I was looking at my junk in the mirror when I looked up to see the window behind me so then I went to the living room to find a damned undead puppet of our dark lord the Mourning Star or space gas ( fucking Romero ) eating some of those cheap ass like 35 cent burritos, ya know the ones you get when your poor , on my freaking futon! I says to the Johnny Carson looking zombie "Hells no." and then I punched myself in the chin for talking like a gang member. (I'm white mind you) So here comes Johnny ( sorry I had to ) coming right towards me , when out of nowhere I realize hey I didn't put my pants back on.So since zombies are truly slow ,unlike in the horrible remake of Dawn of the Dead and the crappy ass 28 days/ weeks later films, I gave myself a shrieking break to get my wrangles,can't kick ass without em.My return to the room had given me some new answers like why did I think wrangles were the only good pants to have for a fight, dress pants equally cool if not even better, and why the zombie is now a paraplegic on my floor? But I had no time for dilly dallying so I went back to the bathroom.Halfway through pissing I thought If theres one zombie then that means hey where'd he come from.So I zipped up before I was done and ran outside to witness a Rodney King reenactment with undead  illegals,a couple of sticks , and a beagle.
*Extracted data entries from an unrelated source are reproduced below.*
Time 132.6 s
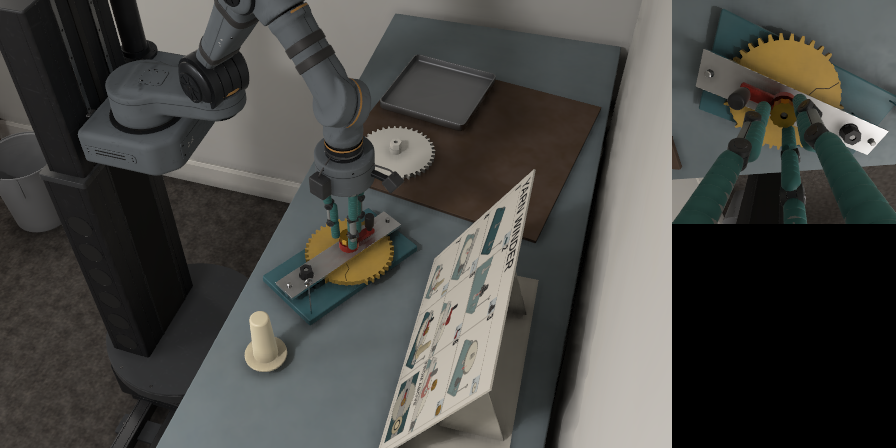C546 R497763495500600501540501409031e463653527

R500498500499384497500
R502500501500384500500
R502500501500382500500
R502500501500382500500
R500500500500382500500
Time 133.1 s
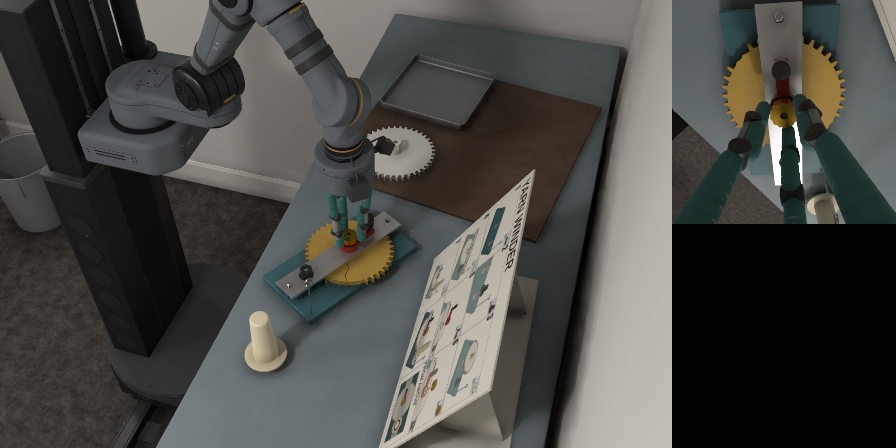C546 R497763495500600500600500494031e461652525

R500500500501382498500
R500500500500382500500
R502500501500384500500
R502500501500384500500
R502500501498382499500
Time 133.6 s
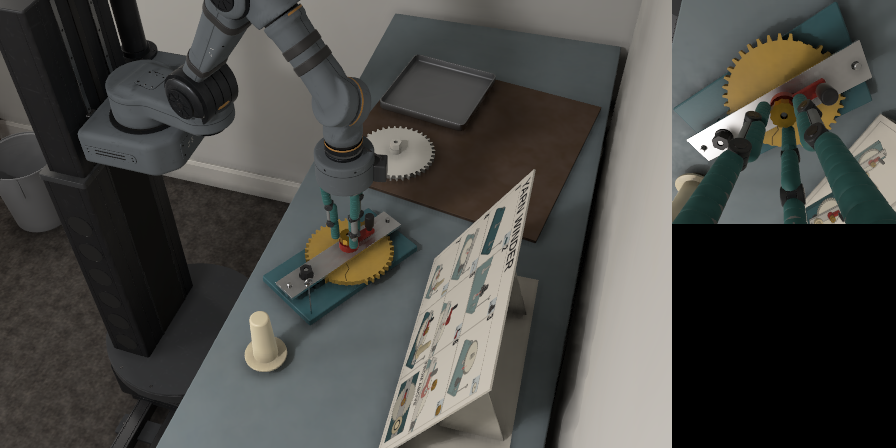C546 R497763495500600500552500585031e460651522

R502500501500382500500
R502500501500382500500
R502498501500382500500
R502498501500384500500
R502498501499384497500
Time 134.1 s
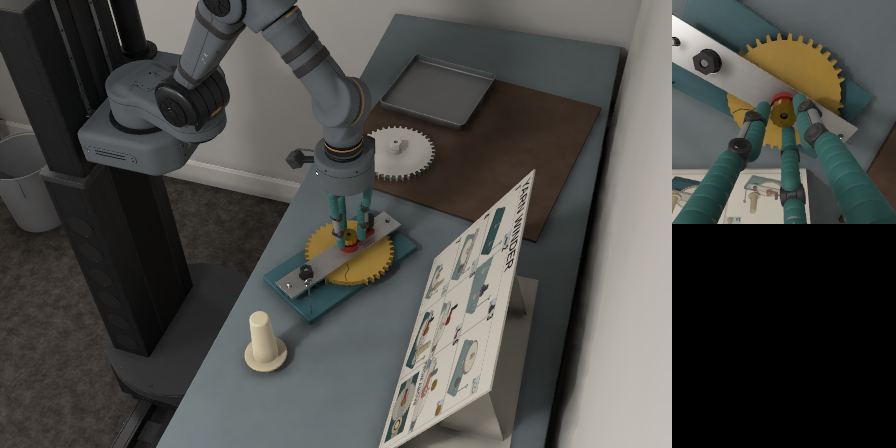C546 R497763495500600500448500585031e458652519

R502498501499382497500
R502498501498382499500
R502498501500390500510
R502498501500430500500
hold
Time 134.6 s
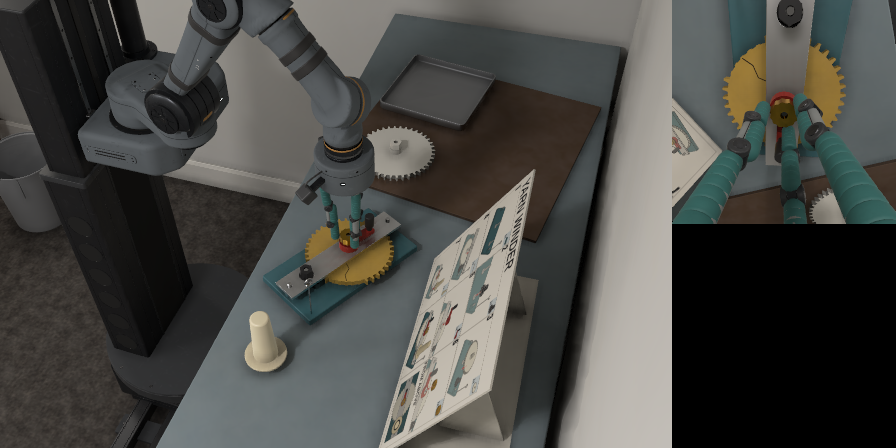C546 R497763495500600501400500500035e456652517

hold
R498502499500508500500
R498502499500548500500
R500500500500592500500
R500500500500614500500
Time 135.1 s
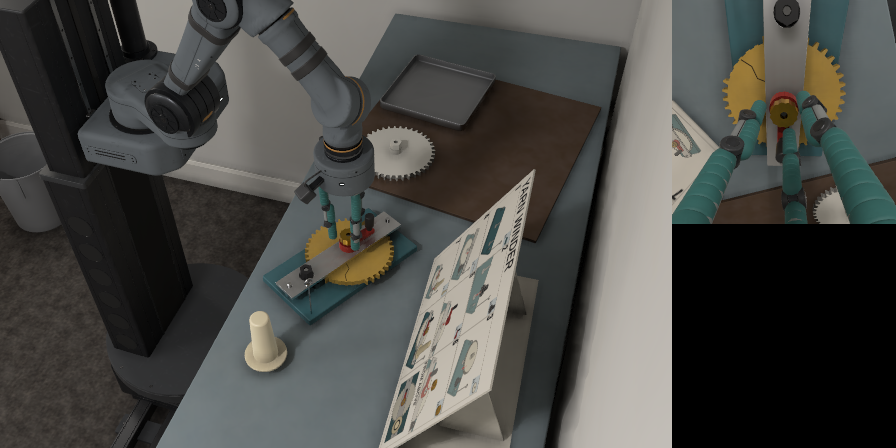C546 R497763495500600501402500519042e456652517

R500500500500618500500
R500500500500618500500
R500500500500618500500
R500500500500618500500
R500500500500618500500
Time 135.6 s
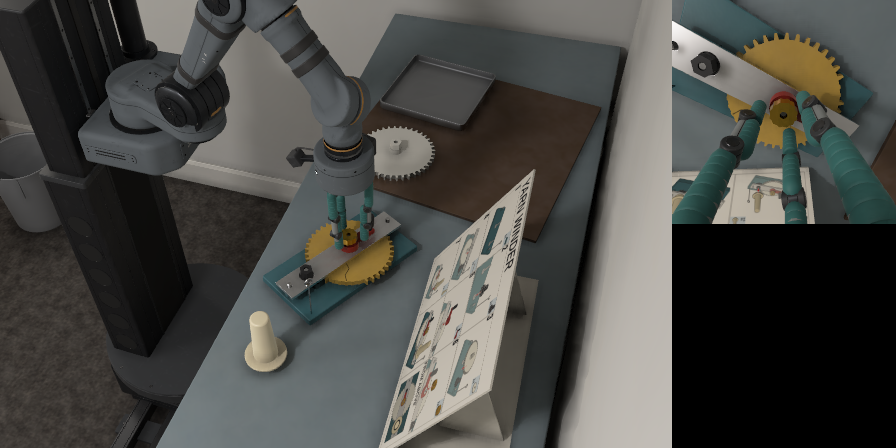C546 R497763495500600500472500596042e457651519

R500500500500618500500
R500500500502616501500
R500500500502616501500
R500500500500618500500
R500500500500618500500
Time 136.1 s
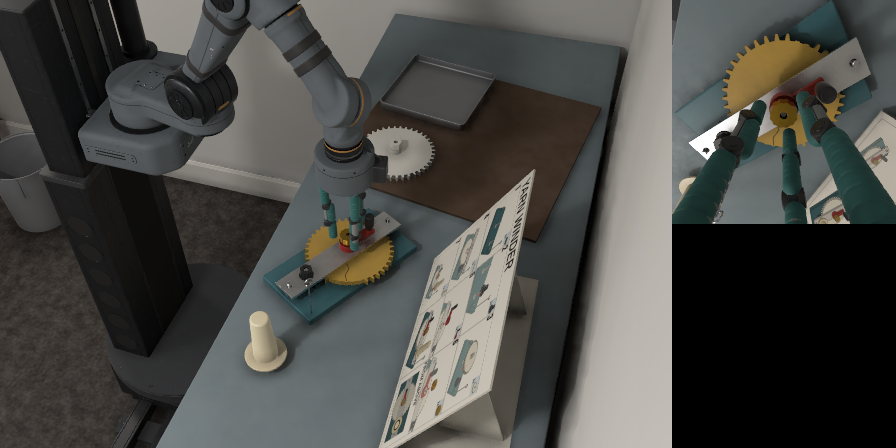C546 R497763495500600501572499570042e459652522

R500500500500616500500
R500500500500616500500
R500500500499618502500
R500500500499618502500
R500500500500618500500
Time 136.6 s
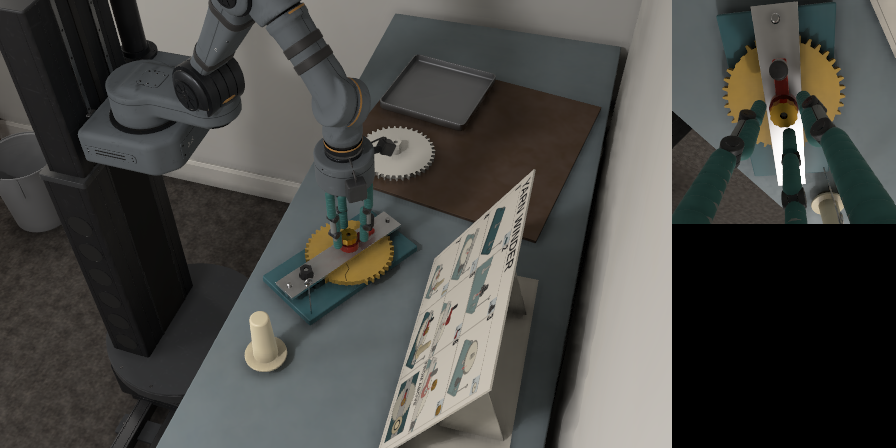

It wasn't long before I got pissed that they were in my lawn again so I called the cops they sorted everything out, the reason for the re-animated outbreak ,I'm told anyways, is none of my fuckin business.I then realized  I've been sitting in a comfy chair writing what is most likely crap ,that i'll regret  for a while, for Pretend there's a zombie attack happening where you live day.I get bored easy and sorry that it doesn't make sense its supposed to though ,and also Ash doesn't fight zombies he fights as we all  know the Necronomicon, possessions not crap like Super Monkey virus, but  however I made my story flexible enough for Ash to appear in it when I talked about the father of Damien.So if ya want imagine Bruce Campbell rolling around some houses chopping zombies up in England with pal Simon Pegg, oh one can only dream.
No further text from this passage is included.